How to Identify Data Loss and Inconsistencies
Question
How can I identify data loss and inconsistencies?
Environment
HVR 5
Answer
For HVR 5.6.0, we recommend that you use Online Compare to identify data loss and inconsistencies.
For the older versions of HVR, HVR Compare compares the data in the tables on source and target locations. It uses the channel definition as the basis for comparison, including any transformations that may be defined in the channel. It also takes the data type mappings between source and destination into consideration.
HVR Compare provides two modes:
Bulk: The bulk mode computes the checksum of all data in a table. If the checksum is different, HVR reports a difference between the source and destination tables, irrespective of whether the also-reported row count is identical. The bulk mode runs on the database server and only passes the checksum to the hub.
Row-by-row: In the row-by-row mode, all data is sorted and passed to the hub for detailed comparison. Row-by-row comparison in verbose mode provides a detailed report of all differences, including a set of SQL statements to run on the destination of the compare operation. This brings its system back in sync with the source system.

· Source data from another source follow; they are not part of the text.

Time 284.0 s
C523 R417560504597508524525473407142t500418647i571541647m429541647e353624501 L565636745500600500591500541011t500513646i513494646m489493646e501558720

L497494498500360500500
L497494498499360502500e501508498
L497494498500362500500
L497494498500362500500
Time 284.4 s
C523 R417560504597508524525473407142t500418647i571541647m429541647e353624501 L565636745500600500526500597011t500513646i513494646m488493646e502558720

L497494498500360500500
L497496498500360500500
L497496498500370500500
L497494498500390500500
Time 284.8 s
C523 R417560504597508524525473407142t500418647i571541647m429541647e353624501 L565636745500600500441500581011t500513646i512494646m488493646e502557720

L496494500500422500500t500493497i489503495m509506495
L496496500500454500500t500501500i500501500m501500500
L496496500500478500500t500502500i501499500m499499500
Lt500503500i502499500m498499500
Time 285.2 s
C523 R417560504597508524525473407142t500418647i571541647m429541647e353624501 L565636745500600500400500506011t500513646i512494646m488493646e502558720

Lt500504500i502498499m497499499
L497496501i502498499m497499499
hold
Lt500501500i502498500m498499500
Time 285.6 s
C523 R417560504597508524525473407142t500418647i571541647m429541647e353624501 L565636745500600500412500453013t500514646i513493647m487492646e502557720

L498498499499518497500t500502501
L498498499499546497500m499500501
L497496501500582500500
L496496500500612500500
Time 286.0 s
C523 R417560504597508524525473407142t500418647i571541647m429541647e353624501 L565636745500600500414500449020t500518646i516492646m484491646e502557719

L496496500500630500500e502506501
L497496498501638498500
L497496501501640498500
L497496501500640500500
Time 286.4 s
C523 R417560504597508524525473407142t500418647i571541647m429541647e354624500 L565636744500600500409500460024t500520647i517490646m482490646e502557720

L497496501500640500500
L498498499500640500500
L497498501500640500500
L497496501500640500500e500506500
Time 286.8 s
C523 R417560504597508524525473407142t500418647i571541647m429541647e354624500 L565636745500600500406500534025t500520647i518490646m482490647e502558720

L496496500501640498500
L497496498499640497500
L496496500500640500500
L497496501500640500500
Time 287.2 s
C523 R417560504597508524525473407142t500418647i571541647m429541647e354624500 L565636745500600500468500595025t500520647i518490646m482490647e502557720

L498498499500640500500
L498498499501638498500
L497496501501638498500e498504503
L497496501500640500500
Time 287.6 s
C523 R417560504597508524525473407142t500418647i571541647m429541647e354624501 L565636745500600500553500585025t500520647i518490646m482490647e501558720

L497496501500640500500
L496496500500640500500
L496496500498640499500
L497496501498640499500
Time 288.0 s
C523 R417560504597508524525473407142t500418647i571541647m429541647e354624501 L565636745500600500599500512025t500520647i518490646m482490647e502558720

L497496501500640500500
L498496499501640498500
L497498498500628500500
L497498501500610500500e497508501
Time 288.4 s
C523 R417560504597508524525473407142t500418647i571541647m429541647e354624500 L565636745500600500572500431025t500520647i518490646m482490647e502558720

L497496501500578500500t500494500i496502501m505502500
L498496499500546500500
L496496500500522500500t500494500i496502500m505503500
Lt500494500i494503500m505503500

You can run the compare jobs interactively or schedule them in the HVR job scheduler. When you schedule a compare job, separate log files are created for the job and all the output is sent to the hvr.out
log file. The compare job does not take in-flight transactions into consideration. So, you can expect some differences on a live system. Therefore, we recommend that you run the compare jobs during down-time or when the system is relatively idle.
Instructions
To identify tables that have data consistency issues, do the following:
Run HVR Compare in bulk mode for all tables.
For the tables with differences, do the following:
i. Run HVR Compare in row-by-row mode and make a note of the number of reported differences in a spreadsheet.
ii. Repeat Step i. multiple times for the tables that have differences. If the row-count of the differences varies with a low minimum (for example, 100, 10, 0, 1, or 0 on subsequent runs), it indicates that the differences are due to in-flight transactions. If the number varies with high minimum (for example, 10100, 10010, or 10000 on subsequent runs), it indicates that the table has missed data.
For the tables with data loss, do one of the following:
Run HVR Compare in row-by-row verbose mode to get the SQL statements that you can use to correct the data differences on the target.
Run HVR Refresh in online mode for these tables.